Not surprisingly, it took exactly one day for the looney-tunes in charge to back away from their ill-advised effort. In fact, they backed away so fast and so far as to have denied ever issuing the original statement in the first place:

The FDA does not have a new policy banning the use of wooden shelves in cheese-making, nor is there any FSMA requirement in effect that addresses this issue. Moreover, the FDA has not taken any enforcement action based solely on the use of wooden shelves.

In the interest of public health, the FDA’s current regulations state that utensils and other surfaces that contact food must be “adequately cleanable” and properly maintained. Historically, the FDA has expressed concern about whether wood meets this requirement and has noted these concerns in inspectional findings.
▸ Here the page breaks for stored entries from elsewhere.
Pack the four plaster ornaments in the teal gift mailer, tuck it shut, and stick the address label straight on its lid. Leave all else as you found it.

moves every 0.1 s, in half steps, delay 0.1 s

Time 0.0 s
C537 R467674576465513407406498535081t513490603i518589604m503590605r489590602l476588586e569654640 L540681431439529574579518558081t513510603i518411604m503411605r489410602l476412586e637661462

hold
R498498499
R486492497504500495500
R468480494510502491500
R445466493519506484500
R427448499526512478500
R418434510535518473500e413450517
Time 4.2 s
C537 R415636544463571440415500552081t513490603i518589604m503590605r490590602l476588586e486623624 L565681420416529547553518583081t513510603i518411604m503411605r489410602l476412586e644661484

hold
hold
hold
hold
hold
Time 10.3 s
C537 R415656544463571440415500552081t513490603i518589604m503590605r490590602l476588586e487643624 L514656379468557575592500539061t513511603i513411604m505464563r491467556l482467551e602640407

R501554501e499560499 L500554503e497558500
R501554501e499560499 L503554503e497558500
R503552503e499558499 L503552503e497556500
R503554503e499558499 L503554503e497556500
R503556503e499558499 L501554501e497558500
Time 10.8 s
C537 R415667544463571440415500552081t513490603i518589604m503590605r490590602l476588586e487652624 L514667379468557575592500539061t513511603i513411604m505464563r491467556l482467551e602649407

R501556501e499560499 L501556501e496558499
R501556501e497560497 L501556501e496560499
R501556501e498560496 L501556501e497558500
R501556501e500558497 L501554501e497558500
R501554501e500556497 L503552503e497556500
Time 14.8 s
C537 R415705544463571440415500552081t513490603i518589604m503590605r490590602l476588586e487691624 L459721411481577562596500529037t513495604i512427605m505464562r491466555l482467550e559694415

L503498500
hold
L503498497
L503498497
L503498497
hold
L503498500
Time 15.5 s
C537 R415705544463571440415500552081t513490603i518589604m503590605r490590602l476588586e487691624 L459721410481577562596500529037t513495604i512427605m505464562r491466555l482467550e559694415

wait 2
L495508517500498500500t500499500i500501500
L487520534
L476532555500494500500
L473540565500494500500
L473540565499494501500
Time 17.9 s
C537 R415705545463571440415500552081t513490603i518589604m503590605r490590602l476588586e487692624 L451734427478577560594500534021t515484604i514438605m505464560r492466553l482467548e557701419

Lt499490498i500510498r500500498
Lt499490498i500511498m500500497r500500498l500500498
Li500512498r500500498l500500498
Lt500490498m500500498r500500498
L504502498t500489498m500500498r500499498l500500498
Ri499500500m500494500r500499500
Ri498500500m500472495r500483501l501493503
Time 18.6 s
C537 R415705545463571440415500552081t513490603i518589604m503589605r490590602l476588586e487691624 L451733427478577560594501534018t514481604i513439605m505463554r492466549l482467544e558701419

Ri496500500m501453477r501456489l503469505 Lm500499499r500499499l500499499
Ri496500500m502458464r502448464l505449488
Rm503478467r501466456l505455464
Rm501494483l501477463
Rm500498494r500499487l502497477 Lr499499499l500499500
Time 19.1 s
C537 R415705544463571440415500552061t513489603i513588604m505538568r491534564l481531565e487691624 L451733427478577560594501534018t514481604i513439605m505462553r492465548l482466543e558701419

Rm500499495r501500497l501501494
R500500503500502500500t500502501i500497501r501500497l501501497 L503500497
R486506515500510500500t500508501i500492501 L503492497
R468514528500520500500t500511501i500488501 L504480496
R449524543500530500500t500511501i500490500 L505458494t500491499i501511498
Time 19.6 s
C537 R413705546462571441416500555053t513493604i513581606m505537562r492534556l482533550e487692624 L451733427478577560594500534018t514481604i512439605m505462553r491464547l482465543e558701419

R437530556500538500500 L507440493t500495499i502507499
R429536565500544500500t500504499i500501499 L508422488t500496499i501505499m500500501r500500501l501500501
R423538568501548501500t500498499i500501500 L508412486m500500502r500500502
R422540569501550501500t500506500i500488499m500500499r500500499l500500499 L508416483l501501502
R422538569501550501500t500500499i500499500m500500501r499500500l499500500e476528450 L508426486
FDA is always open to evidence that shows that wood can be safely used for specific purposes, such as aging cheese.

The FDA will engage with the artisanal cheese-making community to determine whether certain types of cheeses can safely be made by aging them on wooden shelving.”

Ah-ha! NOW they're going to “engage with the artisanal cheese-making community.” Yes, after having their asses handed to them, I imagine they would. When Jonathan Swift and John Kennedy Toole wrote about confederacies of dunces, they must have had the FDA in mind.

The upside of this whole debacle is that people are finding their voices and making them heard. The days of blindly trusting government agencies to safeguard our best interests are waning. People are finally figuring out that politicians and bureaucrats exist solely to make more politicians and bureaucrats who feed and grow upon the largesse of lobbyists and special interest groups. Unless the “little people” put their faces in the faces of these Brobdingnagian plutocrats, they have no faces, and until their whispers become roars, they have no voices. “Pink slime” got attention and the attention got results. Yellow 5 and Yellow 6 got attention and the attention got results. Azodicarbonamide got attention and the attention got results. But people have to be aware and they have to be informed and they have to act in their own self-interest because the days of the government acting in their interest are gone, if they ever existed at all.

In the meantime, artisan cheese producers need to keep on their toes. The FDA will not take this humiliation lightly and will likely start looking for back doors and shortcuts to achieve their purposes. Something or somebody got them riled up in the first place and, while they may have backed away on this issue for the time being, I doubt they've backed down.